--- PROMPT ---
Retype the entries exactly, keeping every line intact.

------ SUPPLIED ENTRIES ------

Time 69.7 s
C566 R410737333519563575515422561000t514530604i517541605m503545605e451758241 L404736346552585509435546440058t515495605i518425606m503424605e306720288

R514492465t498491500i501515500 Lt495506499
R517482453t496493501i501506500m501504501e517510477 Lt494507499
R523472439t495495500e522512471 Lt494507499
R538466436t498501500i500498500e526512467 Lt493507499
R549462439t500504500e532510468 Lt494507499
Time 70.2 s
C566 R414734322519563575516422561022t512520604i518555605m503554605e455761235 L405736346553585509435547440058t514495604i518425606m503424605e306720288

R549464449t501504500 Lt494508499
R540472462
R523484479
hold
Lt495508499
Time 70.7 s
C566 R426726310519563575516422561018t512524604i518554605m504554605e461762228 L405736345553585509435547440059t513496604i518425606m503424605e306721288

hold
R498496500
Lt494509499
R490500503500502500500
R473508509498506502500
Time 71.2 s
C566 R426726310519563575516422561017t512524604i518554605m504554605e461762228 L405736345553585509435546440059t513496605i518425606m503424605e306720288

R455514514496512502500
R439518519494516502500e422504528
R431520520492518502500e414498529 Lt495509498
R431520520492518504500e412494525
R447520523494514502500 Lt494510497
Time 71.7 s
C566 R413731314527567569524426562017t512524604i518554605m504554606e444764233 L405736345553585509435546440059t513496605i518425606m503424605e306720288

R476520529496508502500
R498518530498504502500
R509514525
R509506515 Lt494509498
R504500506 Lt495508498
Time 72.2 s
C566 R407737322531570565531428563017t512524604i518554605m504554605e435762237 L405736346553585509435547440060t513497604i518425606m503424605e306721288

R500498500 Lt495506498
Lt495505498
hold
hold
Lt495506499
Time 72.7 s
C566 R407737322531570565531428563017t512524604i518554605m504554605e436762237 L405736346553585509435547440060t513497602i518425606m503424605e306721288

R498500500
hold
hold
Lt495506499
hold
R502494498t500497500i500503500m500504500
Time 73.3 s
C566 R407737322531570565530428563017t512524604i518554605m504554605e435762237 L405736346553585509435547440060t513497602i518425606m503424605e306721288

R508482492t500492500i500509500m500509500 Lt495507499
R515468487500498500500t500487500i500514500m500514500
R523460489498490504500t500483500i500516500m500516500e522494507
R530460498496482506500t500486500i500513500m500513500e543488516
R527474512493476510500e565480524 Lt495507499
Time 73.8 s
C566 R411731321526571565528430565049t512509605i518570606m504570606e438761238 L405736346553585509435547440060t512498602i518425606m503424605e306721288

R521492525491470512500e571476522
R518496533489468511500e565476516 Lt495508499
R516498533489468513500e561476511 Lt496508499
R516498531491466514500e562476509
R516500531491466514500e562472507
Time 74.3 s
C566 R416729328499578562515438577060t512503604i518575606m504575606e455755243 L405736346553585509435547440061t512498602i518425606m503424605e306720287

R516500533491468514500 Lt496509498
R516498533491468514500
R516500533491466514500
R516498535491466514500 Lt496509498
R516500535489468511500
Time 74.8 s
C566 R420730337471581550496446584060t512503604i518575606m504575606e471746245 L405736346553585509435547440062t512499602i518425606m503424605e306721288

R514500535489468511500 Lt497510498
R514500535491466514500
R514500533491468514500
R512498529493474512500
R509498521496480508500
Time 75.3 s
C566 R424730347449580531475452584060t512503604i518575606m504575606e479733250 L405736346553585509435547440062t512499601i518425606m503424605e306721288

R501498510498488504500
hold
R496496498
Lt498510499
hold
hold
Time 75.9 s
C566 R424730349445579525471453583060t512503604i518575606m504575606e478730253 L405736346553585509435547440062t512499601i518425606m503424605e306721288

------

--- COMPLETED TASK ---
Time 69.7 s
C566 R410737333519563575515422561000t514530604i517541605m503545605e451758241 L404736346552585509435546440058t515495605i518425606m503424605e306720288

R514492465t498491500i501515500 Lt495506499
R517482453t496493501i501506500m501504501e517510477 Lt494507499
R523472439t495495500e522512471 Lt494507499
R538466436t498501500i500498500e526512467 Lt493507499
R549462439t500504500e532510468 Lt494507499
Time 70.2 s
C566 R414734322519563575516422561022t512520604i518555605m503554605e455761235 L405736346553585509435547440058t514495604i518425606m503424605e306720288

R549464449t501504500 Lt494508499
R540472462
R523484479
hold
Lt495508499
Time 70.7 s
C566 R426726310519563575516422561018t512524604i518554605m504554605e461762228 L405736345553585509435547440059t513496604i518425606m503424605e306721288

hold
R498496500
Lt494509499
R490500503500502500500
R473508509498506502500
Time 71.2 s
C566 R426726310519563575516422561017t512524604i518554605m504554605e461762228 L405736345553585509435546440059t513496605i518425606m503424605e306720288

R455514514496512502500
R439518519494516502500e422504528
R431520520492518502500e414498529 Lt495509498
R431520520492518504500e412494525
R447520523494514502500 Lt494510497
Time 71.7 s
C566 R413731314527567569524426562017t512524604i518554605m504554606e444764233 L405736345553585509435546440059t513496605i518425606m503424605e306720288

R476520529496508502500
R498518530498504502500
R509514525
R509506515 Lt494509498
R504500506 Lt495508498
Time 72.2 s
C566 R407737322531570565531428563017t512524604i518554605m504554605e435762237 L405736346553585509435547440060t513497604i518425606m503424605e306721288

R500498500 Lt495506498
Lt495505498
hold
hold
Lt495506499
Time 72.7 s
C566 R407737322531570565531428563017t512524604i518554605m504554605e436762237 L405736346553585509435547440060t513497602i518425606m503424605e306721288

R498500500
hold
hold
Lt495506499
hold
R502494498t500497500i500503500m500504500
Time 73.3 s
C566 R407737322531570565530428563017t512524604i518554605m504554605e435762237 L405736346553585509435547440060t513497602i518425606m503424605e306721288

R508482492t500492500i500509500m500509500 Lt495507499
R515468487500498500500t500487500i500514500m500514500
R523460489498490504500t500483500i500516500m500516500e522494507
R530460498496482506500t500486500i500513500m500513500e543488516
R527474512493476510500e565480524 Lt495507499
Time 73.8 s
C566 R411731321526571565528430565049t512509605i518570606m504570606e438761238 L405736346553585509435547440060t512498602i518425606m503424605e306721288

R521492525491470512500e571476522
R518496533489468511500e565476516 Lt495508499
R516498533489468513500e561476511 Lt496508499
R516498531491466514500e562476509
R516500531491466514500e562472507
Time 74.3 s
C566 R416729328499578562515438577060t512503604i518575606m504575606e455755243 L405736346553585509435547440061t512498602i518425606m503424605e306720287

R516500533491468514500 Lt496509498
R516498533491468514500
R516500533491466514500
R516498535491466514500 Lt496509498
R516500535489468511500
Time 74.8 s
C566 R420730337471581550496446584060t512503604i518575606m504575606e471746245 L405736346553585509435547440062t512499602i518425606m503424605e306721288

R514500535489468511500 Lt497510498
R514500535491466514500
R514500533491468514500
R512498529493474512500
R509498521496480508500
Time 75.3 s
C566 R424730347449580531475452584060t512503604i518575606m504575606e479733250 L405736346553585509435547440062t512499601i518425606m503424605e306721288

R501498510498488504500
hold
R496496498
Lt498510499
hold
hold
Time 75.9 s
C566 R424730349445579525471453583060t512503604i518575606m504575606e478730253 L405736346553585509435547440062t512499601i518425606m503424605e306721288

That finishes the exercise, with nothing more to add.